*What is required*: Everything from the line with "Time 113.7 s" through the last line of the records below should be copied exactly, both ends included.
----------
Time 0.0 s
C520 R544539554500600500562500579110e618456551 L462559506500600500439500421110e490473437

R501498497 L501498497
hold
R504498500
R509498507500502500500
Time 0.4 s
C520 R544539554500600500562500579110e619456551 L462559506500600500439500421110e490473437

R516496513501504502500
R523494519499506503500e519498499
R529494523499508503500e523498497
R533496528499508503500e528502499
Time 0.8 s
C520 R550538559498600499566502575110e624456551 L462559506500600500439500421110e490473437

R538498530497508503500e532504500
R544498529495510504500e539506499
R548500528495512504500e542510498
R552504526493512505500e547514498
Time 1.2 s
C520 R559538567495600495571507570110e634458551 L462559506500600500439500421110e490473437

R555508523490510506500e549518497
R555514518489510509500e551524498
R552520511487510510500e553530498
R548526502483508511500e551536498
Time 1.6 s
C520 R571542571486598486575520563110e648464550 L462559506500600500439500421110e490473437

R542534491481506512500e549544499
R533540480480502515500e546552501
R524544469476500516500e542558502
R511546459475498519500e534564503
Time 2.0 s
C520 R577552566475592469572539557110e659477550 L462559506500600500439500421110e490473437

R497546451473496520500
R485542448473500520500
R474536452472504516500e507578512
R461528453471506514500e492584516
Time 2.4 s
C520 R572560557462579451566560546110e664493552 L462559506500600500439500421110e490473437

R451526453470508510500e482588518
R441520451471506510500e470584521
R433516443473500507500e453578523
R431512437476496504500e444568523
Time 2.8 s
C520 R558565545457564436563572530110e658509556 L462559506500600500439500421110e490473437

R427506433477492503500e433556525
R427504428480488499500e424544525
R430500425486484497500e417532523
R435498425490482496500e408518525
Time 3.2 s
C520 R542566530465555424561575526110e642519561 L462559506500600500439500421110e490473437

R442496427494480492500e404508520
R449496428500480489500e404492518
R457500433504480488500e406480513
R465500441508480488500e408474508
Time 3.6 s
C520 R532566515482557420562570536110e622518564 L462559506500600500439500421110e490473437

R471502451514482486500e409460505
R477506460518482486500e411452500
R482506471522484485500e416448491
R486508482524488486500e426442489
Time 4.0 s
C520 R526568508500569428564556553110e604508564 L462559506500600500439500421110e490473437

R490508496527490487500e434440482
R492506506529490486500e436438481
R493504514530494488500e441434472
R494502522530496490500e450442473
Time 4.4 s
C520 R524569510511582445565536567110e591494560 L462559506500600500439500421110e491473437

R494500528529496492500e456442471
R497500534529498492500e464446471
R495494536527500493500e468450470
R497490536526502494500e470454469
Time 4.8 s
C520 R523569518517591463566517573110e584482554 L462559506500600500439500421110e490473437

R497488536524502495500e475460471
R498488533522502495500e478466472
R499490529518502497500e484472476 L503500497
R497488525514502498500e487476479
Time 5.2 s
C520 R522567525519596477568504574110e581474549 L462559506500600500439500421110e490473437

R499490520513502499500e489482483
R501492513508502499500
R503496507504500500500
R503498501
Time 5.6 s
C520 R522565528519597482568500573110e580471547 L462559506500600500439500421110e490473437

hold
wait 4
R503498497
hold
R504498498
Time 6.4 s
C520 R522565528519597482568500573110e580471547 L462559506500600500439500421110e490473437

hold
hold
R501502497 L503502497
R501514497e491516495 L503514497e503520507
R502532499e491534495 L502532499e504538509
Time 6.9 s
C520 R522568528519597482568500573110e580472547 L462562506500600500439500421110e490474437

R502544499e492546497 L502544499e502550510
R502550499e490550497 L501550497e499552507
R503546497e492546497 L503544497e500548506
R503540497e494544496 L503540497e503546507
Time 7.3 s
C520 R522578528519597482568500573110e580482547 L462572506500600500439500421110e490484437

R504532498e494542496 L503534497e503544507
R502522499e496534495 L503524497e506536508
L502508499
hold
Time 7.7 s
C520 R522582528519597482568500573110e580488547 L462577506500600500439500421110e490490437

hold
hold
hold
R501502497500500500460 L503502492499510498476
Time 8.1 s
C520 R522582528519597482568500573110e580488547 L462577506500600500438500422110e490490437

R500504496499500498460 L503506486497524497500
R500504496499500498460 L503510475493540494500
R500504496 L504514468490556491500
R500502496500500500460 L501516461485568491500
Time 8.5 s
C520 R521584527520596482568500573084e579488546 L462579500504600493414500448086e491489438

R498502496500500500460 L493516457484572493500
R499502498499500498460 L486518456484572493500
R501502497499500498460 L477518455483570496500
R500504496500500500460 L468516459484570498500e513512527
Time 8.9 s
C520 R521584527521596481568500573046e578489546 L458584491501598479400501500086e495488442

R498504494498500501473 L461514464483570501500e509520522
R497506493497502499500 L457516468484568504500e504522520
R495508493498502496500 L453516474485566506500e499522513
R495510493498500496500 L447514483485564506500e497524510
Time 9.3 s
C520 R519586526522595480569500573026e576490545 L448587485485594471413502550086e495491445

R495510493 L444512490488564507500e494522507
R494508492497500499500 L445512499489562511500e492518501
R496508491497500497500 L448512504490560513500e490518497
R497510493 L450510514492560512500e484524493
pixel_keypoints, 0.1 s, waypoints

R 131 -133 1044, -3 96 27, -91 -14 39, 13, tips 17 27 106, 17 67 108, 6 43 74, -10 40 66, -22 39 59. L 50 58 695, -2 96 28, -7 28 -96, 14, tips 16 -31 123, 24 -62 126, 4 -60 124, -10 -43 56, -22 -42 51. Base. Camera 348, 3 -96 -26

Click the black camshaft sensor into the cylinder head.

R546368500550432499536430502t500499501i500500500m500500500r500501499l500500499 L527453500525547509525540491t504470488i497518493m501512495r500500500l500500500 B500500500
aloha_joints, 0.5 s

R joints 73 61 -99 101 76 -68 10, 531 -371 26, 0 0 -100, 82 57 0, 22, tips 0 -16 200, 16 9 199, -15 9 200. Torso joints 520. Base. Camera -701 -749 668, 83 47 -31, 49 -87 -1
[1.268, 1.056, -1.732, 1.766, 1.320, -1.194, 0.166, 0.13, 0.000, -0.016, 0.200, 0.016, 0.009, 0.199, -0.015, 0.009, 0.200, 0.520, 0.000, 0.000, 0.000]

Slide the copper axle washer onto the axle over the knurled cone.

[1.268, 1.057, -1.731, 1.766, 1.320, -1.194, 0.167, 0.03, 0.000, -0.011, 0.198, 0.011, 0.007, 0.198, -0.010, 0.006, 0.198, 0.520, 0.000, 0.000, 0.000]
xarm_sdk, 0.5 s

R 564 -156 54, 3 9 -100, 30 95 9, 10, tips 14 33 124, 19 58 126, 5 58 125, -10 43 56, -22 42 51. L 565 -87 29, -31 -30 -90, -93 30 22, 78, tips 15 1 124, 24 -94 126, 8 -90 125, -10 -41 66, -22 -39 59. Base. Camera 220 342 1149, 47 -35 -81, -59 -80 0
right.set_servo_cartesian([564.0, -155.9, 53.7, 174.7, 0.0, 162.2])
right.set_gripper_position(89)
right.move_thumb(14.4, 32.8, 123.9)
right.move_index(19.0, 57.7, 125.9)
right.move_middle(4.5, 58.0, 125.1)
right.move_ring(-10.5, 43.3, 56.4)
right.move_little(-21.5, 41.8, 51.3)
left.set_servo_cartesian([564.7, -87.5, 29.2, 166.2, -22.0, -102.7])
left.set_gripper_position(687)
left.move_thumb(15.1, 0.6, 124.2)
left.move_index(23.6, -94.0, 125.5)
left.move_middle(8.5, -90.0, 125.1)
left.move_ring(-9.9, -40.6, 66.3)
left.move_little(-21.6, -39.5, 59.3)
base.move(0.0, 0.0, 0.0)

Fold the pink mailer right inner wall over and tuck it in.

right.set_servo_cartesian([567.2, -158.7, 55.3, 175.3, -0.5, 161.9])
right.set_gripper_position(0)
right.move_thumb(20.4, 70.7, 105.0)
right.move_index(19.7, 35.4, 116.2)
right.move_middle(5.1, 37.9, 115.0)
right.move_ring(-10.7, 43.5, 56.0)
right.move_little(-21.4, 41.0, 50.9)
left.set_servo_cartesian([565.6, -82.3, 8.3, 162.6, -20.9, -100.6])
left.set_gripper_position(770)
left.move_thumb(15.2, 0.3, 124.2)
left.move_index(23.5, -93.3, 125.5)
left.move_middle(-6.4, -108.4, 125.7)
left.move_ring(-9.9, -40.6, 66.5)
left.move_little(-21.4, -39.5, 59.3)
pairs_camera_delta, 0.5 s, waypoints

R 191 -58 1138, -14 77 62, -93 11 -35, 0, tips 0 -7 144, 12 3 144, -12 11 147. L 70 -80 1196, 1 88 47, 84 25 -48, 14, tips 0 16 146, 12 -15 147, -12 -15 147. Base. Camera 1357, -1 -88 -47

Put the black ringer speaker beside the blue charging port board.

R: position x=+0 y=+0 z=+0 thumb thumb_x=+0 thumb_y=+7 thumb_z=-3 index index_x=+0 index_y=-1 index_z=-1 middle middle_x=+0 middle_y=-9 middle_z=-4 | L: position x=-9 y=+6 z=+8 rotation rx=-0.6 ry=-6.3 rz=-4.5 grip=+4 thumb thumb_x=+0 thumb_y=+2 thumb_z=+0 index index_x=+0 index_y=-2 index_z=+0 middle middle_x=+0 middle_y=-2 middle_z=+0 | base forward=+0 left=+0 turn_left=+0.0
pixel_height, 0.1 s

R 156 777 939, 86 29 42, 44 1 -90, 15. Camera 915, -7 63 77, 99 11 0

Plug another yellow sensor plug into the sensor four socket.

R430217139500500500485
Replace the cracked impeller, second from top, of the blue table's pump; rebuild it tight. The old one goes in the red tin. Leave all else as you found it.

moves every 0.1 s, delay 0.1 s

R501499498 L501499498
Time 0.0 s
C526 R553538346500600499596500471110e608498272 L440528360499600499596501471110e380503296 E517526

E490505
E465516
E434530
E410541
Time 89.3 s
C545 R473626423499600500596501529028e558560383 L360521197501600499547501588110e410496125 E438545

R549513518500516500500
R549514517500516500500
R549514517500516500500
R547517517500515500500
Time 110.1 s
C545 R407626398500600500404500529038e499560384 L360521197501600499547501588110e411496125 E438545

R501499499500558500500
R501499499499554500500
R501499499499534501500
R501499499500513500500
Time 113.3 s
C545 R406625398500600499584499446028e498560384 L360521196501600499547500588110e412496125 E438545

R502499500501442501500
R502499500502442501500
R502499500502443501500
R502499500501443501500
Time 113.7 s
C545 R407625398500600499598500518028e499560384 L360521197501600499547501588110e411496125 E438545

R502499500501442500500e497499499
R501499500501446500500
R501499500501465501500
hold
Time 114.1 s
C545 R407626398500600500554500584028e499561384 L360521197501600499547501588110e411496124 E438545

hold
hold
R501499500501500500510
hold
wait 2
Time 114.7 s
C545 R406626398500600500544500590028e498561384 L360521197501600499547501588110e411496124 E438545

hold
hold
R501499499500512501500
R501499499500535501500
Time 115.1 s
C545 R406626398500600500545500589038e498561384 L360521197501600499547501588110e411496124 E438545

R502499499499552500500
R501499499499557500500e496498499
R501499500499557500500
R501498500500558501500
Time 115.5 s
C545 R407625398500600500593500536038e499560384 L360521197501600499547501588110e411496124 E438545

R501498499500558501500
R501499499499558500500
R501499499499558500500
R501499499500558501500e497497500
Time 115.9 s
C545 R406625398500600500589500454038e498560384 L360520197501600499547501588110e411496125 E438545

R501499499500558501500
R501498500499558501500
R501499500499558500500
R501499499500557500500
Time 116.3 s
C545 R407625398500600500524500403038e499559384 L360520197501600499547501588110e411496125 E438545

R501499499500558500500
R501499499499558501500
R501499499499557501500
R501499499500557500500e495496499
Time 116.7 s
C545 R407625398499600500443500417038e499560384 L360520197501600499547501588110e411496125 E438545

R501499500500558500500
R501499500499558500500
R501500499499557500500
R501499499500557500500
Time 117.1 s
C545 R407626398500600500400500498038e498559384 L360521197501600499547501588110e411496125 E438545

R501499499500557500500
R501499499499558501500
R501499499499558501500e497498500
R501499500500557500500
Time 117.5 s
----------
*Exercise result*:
Time 113.7 s
C545 R407625398500600499598500518028e499560384 L360521197501600499547501588110e411496125 E438545

R502499500501442500500e497499499
R501499500501446500500
R501499500501465501500
hold
Time 114.1 s
C545 R407626398500600500554500584028e499561384 L360521197501600499547501588110e411496124 E438545

hold
hold
R501499500501500500510
hold
wait 2
Time 114.7 s
C545 R406626398500600500544500590028e498561384 L360521197501600499547501588110e411496124 E438545

hold
hold
R501499499500512501500
R501499499500535501500
Time 115.1 s
C545 R406626398500600500545500589038e498561384 L360521197501600499547501588110e411496124 E438545

R502499499499552500500
R501499499499557500500e496498499
R501499500499557500500
R501498500500558501500
Time 115.5 s
C545 R407625398500600500593500536038e499560384 L360521197501600499547501588110e411496124 E438545

R501498499500558501500
R501499499499558500500
R501499499499558500500
R501499499500558501500e497497500
Time 115.9 s
C545 R406625398500600500589500454038e498560384 L360520197501600499547501588110e411496125 E438545

R501499499500558501500
R501498500499558501500
R501499500499558500500
R501499499500557500500
Time 116.3 s
C545 R407625398500600500524500403038e499559384 L360520197501600499547501588110e411496125 E438545

R501499499500558500500
R501499499499558501500
R501499499499557501500
R501499499500557500500e495496499
Time 116.7 s
C545 R407625398499600500443500417038e499560384 L360520197501600499547501588110e411496125 E438545

R501499500500558500500
R501499500499558500500
R501500499499557500500
R501499499500557500500
Time 117.1 s
C545 R407626398500600500400500498038e498559384 L360521197501600499547501588110e411496125 E438545

R501499499500557500500
R501499499499558501500
R501499499499558501500e497498500
R501499500500557500500
Time 117.5 s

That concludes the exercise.